OSGeo / PROJ-JNI

Java Native Interface for PROJ
https://osgeo.github.io/PROJ-JNI/
MIT License
23 stars 15 forks source link

Fix NullpointerException when multiple threads are calling destroyExpired #56

Closed kad-simonm closed 2 years ago

kad-simonm commented 2 years ago

During heavy load testing (10M geometrys), we very incidentally encountered the following NullPointerException.

ava.lang.NullPointerException at org.osgeo.proj.Context.destroyExpired(Context.java:196) at org.osgeo.proj.Context.close(Context.java:178) at org.osgeo.proj.Operation.transform(Operation.java:787)
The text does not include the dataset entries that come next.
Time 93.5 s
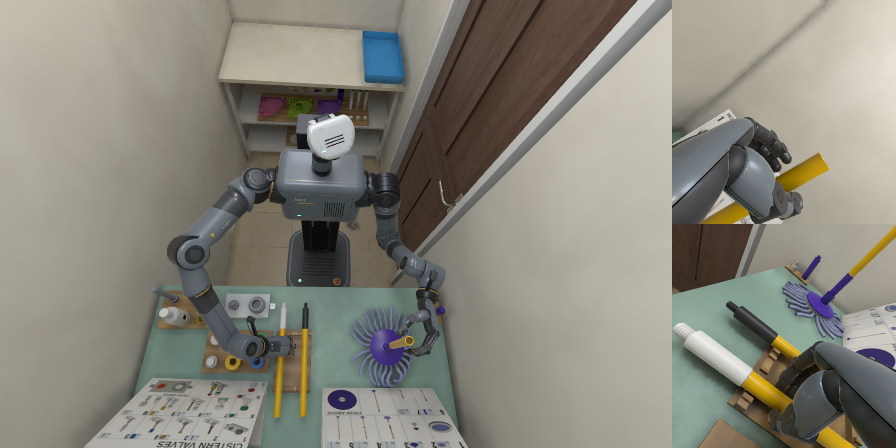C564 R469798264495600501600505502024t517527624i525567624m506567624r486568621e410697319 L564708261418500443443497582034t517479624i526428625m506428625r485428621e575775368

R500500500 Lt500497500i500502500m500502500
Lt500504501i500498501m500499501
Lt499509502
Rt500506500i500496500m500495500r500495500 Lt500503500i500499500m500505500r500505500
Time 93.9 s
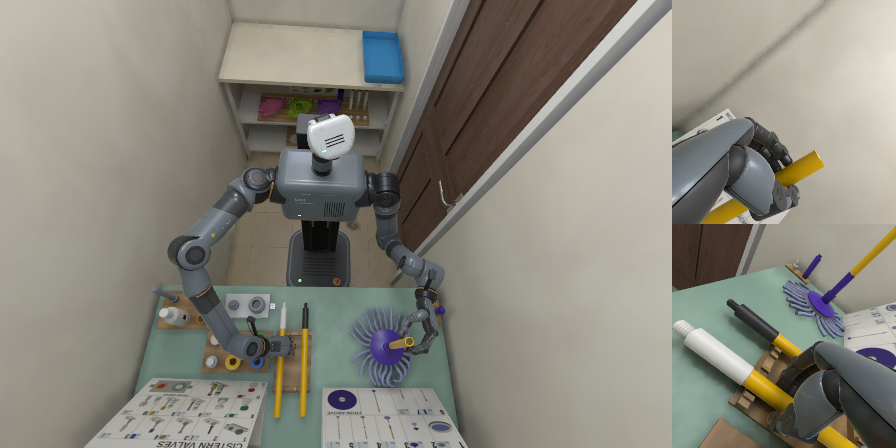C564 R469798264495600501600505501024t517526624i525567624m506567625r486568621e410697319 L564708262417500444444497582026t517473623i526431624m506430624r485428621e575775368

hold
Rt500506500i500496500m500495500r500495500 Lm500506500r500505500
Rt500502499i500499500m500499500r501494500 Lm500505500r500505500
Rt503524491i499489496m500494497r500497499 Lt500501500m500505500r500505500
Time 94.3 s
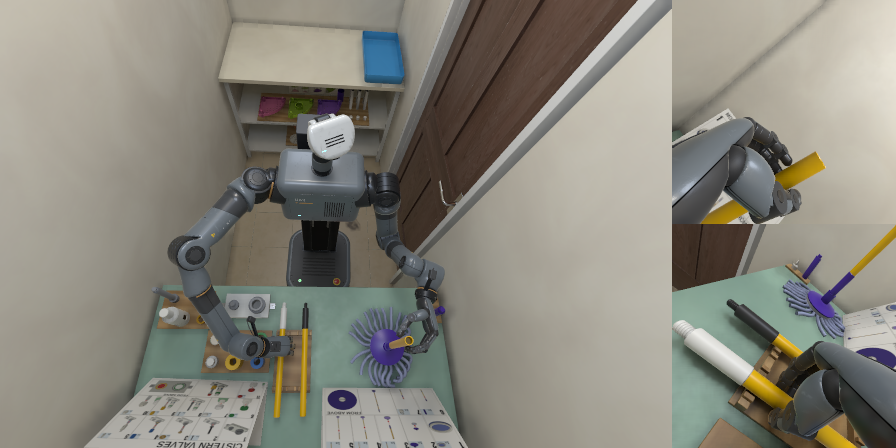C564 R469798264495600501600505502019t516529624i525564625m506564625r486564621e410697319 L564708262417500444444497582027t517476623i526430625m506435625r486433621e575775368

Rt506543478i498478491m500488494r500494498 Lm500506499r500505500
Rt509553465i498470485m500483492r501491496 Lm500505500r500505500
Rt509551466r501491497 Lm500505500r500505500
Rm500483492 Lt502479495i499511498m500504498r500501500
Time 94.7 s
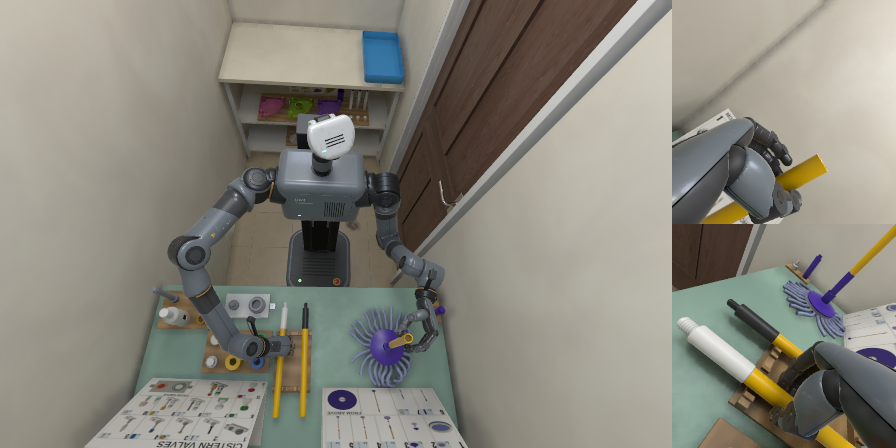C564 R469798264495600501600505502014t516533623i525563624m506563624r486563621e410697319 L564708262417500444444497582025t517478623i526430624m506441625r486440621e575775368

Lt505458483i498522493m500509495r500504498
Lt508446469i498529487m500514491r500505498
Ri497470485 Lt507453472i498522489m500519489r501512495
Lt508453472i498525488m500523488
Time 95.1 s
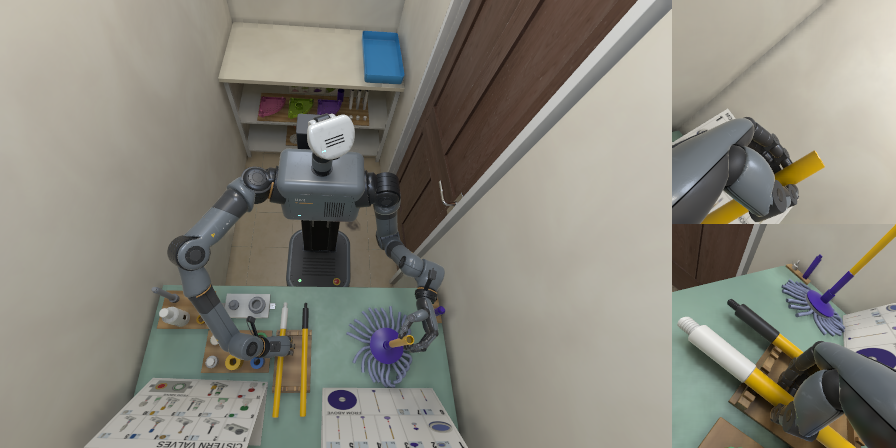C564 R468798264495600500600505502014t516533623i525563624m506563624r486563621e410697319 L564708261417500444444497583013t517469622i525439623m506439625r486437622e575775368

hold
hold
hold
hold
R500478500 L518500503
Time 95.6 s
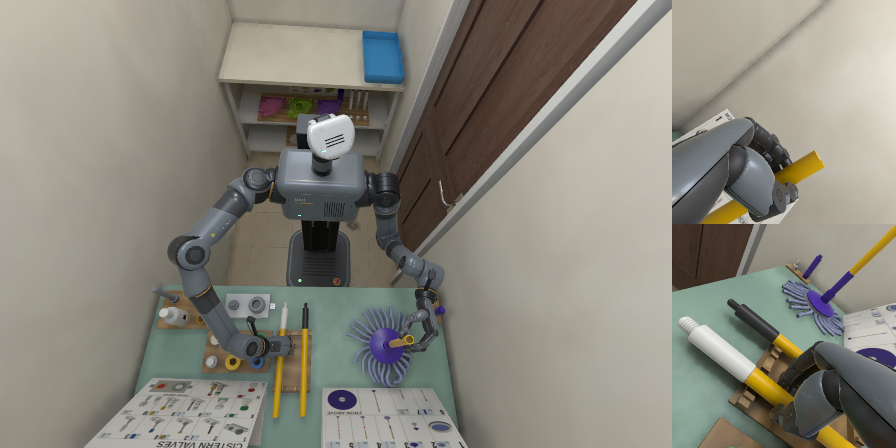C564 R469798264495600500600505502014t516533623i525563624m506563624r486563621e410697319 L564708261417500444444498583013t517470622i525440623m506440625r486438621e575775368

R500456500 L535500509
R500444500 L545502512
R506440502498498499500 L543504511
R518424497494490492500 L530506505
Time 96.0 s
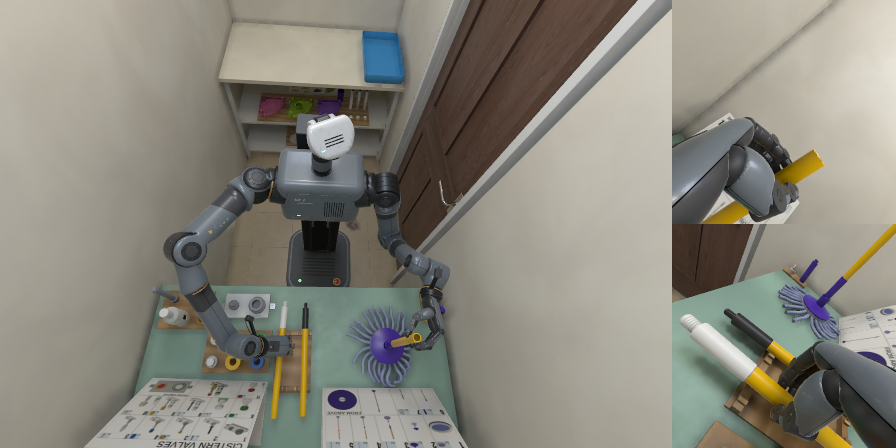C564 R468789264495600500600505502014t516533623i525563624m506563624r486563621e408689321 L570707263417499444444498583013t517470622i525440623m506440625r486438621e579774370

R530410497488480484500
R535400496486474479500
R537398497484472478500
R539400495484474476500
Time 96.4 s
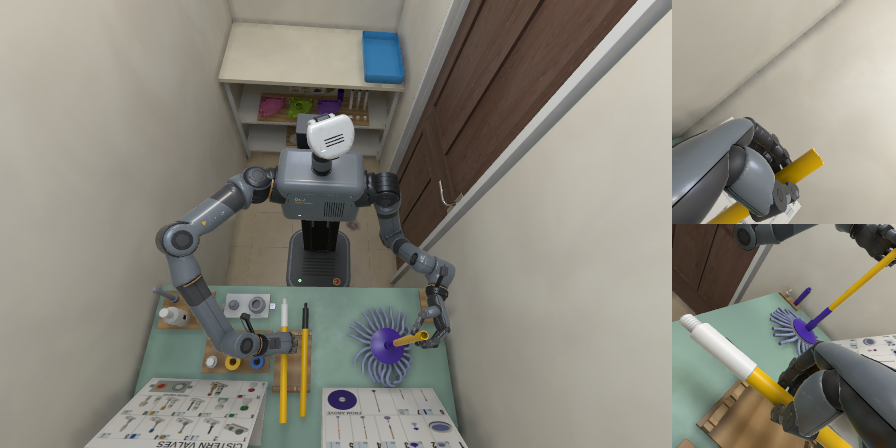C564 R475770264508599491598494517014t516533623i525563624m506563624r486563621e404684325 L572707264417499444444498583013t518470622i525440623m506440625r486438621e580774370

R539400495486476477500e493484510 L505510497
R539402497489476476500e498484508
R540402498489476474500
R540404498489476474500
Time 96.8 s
As far as I can judge, this problem only arises when multiple threads are trying to destroy the same expired PROJ context. The second thread then encounters a NullPointerException on the lastUsed long primitive.

To avoid this problem I have introduced a ReentrantLock which can guarantee that only 1 thread is cleaning expired PROJ contexts at a time without blocking threads

kad-simonm commented 2 years ago

Please take a look @desruisseaux @kbevers

desruisseaux commented 2 years ago

Thanks for reporting this bug! Actually the synchronization should be already ensured by CONTEXTS, which is an instance of ConcurrentLinkedDeque. We can either use the ReentrantLock or ConcurrentLinkedDeque, but using both of them would be redundant.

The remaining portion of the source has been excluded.